The entryway is a funneled cocoon of silken web, covering the windows and turning the dusk sunlight into a silvery, sepia glow. The door shuts behind him. His heart pounds and he feels like he’s walking through sheets of static on an old black and white television screen. He’s not sure what propels him down the hall and up the stairs.
More silk cuts off the hallway on either side, leaving only the bathroom door. The spotless white of the tiled walls and floor reflects the cold light of the LED bulb above. He stares into the mirror, broken now, with cracks forming an interlacing web of razor sharp glass.

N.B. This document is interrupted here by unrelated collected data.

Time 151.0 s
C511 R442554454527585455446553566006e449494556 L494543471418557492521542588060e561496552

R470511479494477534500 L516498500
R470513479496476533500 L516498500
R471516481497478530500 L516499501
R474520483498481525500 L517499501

His reflection is grinning a familiar award-winning smile. A smile the size of a school bus. Behind him, two figures move up the stairs, dressed in hospital gowns. He turns, but the house is empty. In the mirror, the woman on his left has a human head with eight pitch black eyes dappling her face. On his right–an arachnid head, pincers the size of kitchen knives, and eight hazelnut brown human eyes. Each woman takes hold of one of his arms. He feels his flesh sizzling and blistering under their touch.
His mouth moves beyond his control and Other Daniel’s voice comes out of his throat.
“I’ve been growing in here for a long time, Daniel.”
He screams as Other Daniel bursts out of the exoskeleton of his body.